Interning strings would provide almost no benefit in most string usage scenarios, even if one had a zero-cost weak-reference interning pool (the ideal interning implementation). In order for string interning to offer any benefit, it is necessary that multiple references to coincidentally-equal strings be kept for a reasonably "long" time.
Consider the following two programs:
- Input 100,000 lines from a text file, each containing some arbitrary text, and then 100,000 five-digit numbers. Regard each number read in as a zero-based index into the list of 100,000 lines that were read in, and output the corresponding line to the output.
- Input 100,000 lines from a text file, outputing every line that contains the character sequence "fnord".
For the first program, depending upon the contents of the text file, string interning might generate almost a 50,000:1 savings in memory (if the line contained 100,000 identical long lines of text) or might represent a total waste (if all 100,000 lines are different). In the absence of string interning, an input file with 100,000 identical lines would cause 100,000 live instances of the same string to exist simultaneously. With string interning, the number of live instances could be reduced to two. Of course, there's no way a compiler can even try to guess whether the input file is apt to contain 100,000 identical lines, 100,000 different lines, or something in-between.
For the second program, it's unlikely that even an ideal string-interning implementation would offer much benefit. Even if all 100,000 lines of the input file happened to be identical, interning couldn't save much memory. The effect of interning isn't to prevent the creation of redundant string instances, but rather to allow redundant string instances to be identified and discarded. Since each line can be discarded once it has been examined and either output or not, the only thing interning could buy would be the (theoretical) ability to discard redundant string instances (very) slightly sooner than would otherwise be possible.
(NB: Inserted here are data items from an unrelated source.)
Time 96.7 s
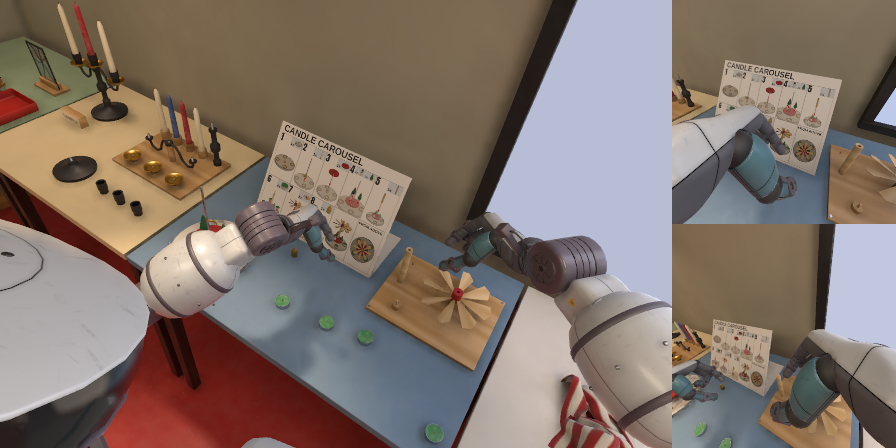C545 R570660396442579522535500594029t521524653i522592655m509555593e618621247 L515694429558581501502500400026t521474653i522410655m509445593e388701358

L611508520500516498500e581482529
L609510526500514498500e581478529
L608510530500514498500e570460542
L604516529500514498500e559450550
There may be benefits in some cases to caching certain 'intermediate' string results, but that's a task that's really best left to the programmer. For example, I have a program which needs to convert a lot of bytes to two-digit hex strings. To facilitate that, I have an array of 255 strings which hold the string equivalents of values from 00 to FF. I know that, on average, each string in that array will be used, at minimum, hundreds or thousands of times, so caching those strings is a huge win. On the other hand, the strings can only be cached because I know what they represent. I may know that, for any n
0-255, String.Format("{0:X2}",n)
will always yield the same value, but I wouldn't expect a compiler to know that.